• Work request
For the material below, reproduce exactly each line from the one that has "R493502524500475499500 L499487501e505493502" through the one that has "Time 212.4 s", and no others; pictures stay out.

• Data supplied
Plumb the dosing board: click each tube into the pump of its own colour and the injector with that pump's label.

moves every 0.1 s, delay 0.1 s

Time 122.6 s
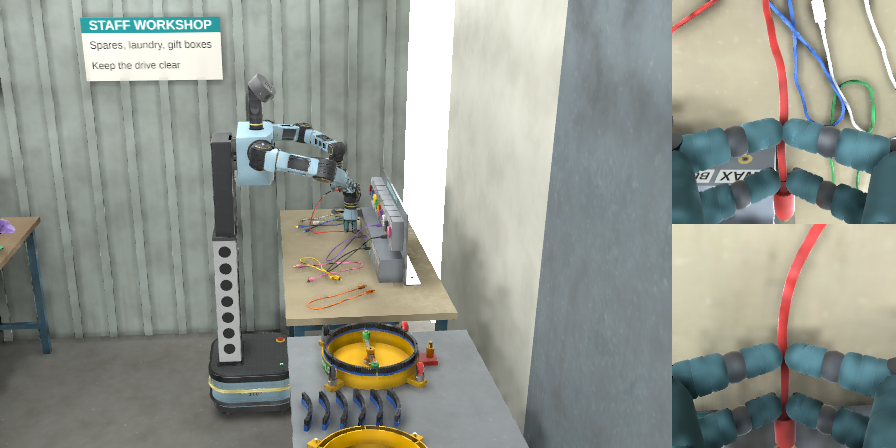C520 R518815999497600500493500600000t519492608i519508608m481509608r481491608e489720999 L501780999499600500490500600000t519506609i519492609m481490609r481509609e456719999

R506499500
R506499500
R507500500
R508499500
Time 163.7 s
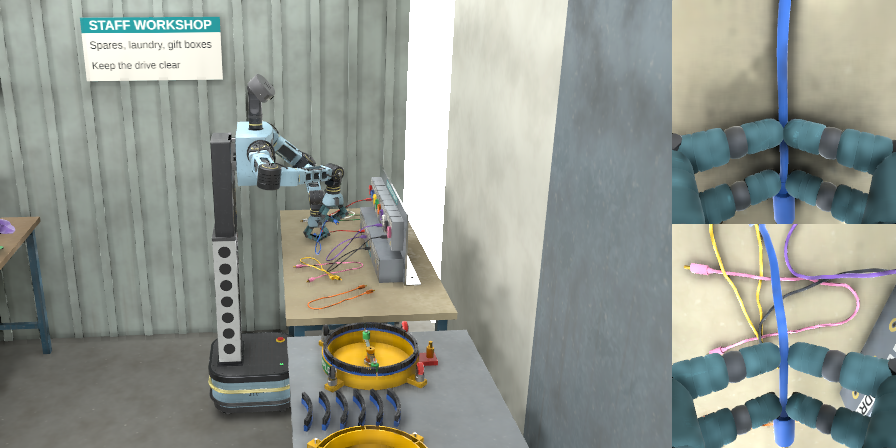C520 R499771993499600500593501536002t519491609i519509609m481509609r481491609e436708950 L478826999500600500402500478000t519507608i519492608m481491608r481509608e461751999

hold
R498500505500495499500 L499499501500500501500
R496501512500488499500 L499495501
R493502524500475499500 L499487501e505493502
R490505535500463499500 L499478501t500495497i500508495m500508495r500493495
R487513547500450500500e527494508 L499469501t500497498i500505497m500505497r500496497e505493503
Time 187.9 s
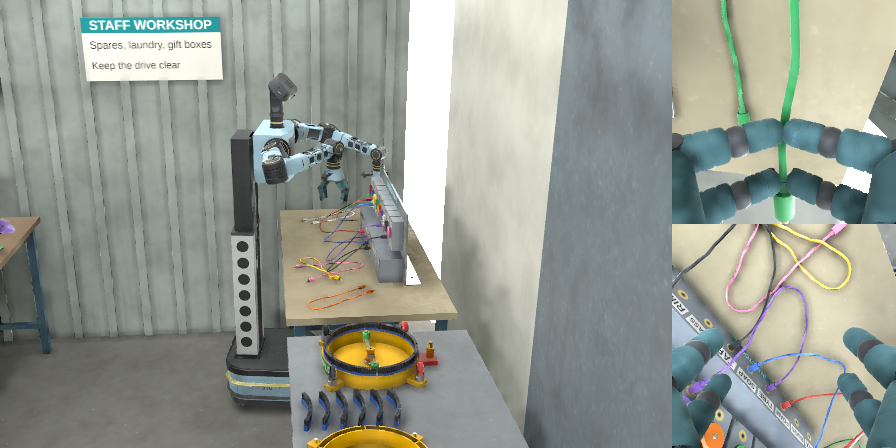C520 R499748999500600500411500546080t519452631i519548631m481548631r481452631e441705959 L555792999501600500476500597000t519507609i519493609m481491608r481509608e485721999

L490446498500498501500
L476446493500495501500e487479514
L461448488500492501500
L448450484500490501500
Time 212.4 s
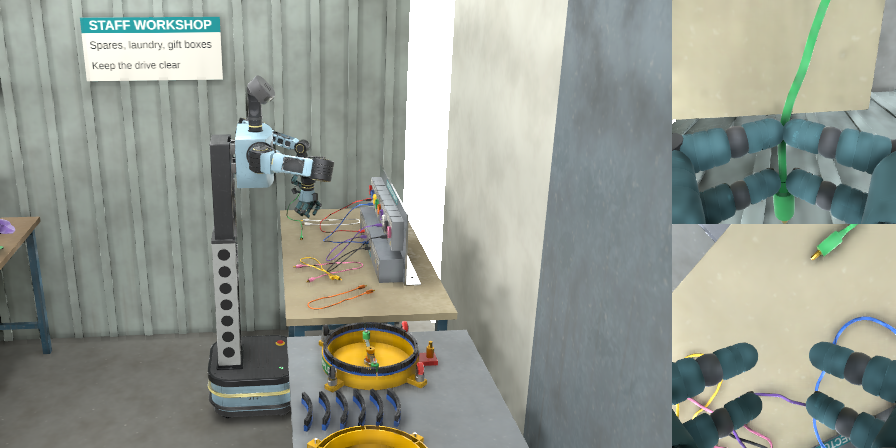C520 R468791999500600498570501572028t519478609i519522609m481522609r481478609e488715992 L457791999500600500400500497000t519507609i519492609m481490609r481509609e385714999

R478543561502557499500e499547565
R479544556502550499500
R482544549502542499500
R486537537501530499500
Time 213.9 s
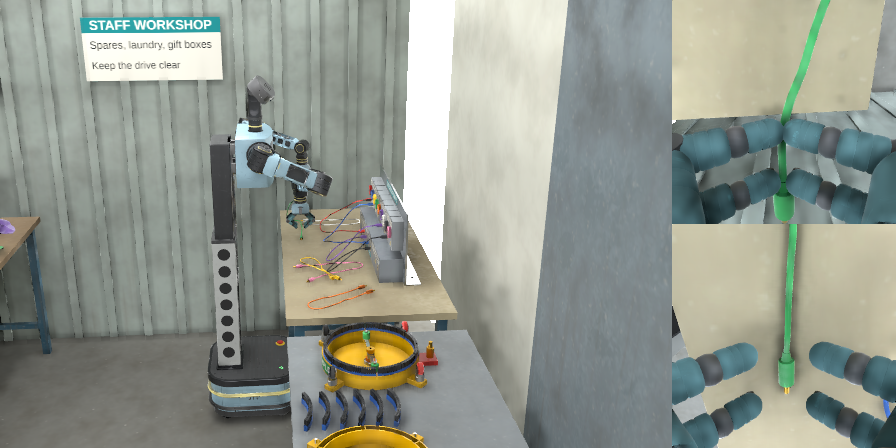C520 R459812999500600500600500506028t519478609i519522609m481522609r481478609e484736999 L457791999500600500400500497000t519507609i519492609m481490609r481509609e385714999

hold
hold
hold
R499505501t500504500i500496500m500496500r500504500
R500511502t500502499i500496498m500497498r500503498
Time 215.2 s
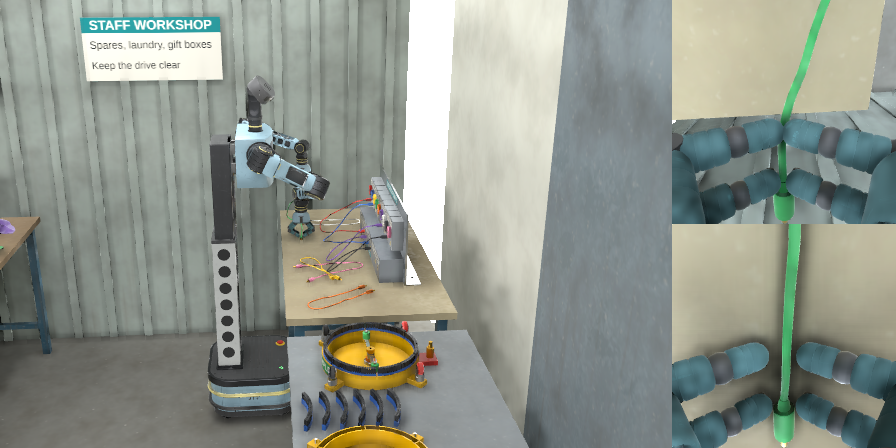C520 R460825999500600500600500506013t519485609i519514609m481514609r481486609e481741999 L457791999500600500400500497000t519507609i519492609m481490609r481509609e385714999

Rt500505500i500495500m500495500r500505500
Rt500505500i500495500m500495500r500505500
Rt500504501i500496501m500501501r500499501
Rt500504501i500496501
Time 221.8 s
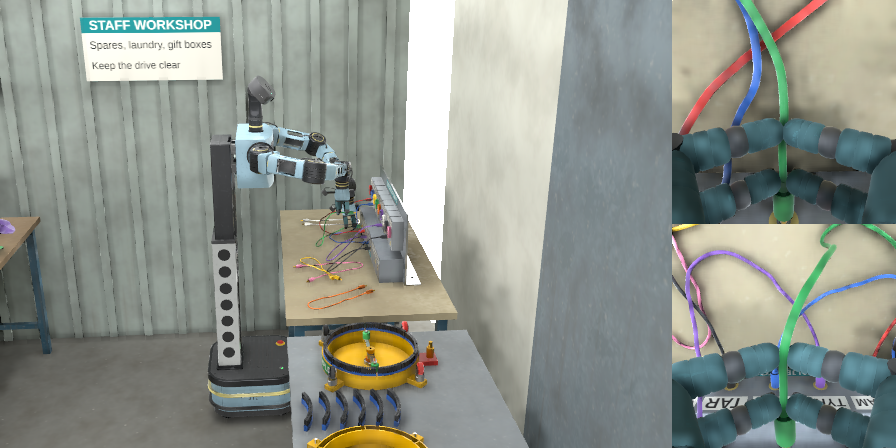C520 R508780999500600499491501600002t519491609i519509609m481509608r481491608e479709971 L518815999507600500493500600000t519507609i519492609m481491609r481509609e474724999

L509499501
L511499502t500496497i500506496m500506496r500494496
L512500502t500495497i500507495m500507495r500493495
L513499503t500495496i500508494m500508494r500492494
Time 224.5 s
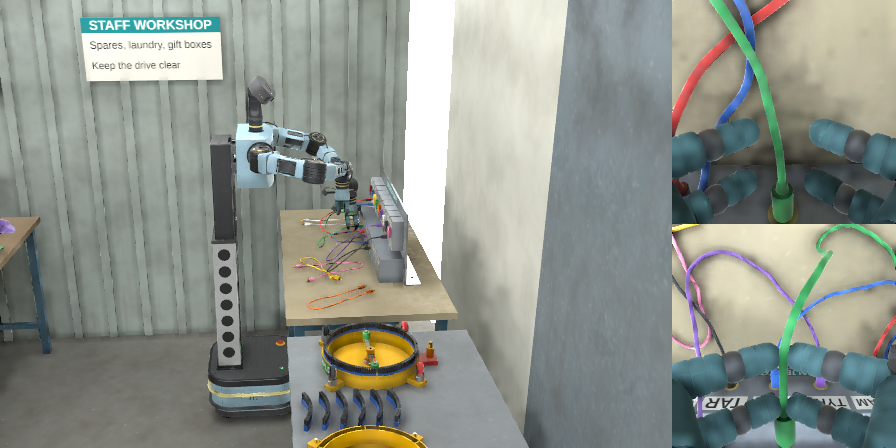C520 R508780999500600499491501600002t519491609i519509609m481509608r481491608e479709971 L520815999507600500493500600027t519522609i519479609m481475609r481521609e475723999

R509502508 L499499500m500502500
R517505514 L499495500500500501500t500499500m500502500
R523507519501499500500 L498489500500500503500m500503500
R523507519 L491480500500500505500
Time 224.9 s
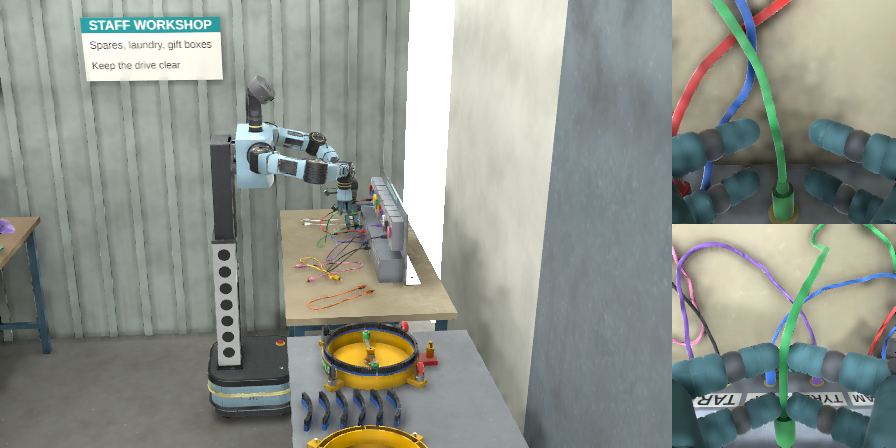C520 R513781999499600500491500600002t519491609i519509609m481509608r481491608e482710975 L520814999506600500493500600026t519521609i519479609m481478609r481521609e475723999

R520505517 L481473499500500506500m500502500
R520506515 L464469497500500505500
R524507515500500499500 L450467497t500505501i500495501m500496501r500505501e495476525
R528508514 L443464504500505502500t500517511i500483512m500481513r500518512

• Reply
R493502524500475499500 L499487501e505493502
R490505535500463499500 L499478501t500495497i500508495m500508495r500493495
R487513547500450500500e527494508 L499469501t500497498i500505497m500505497r500496497e505493503
Time 187.9 s
C520 R499748999500600500411500546080t519452631i519548631m481548631r481452631e441705959 L555792999501600500476500597000t519507609i519493609m481491608r481509608e485721999

L490446498500498501500
L476446493500495501500e487479514
L461448488500492501500
L448450484500490501500
Time 212.4 s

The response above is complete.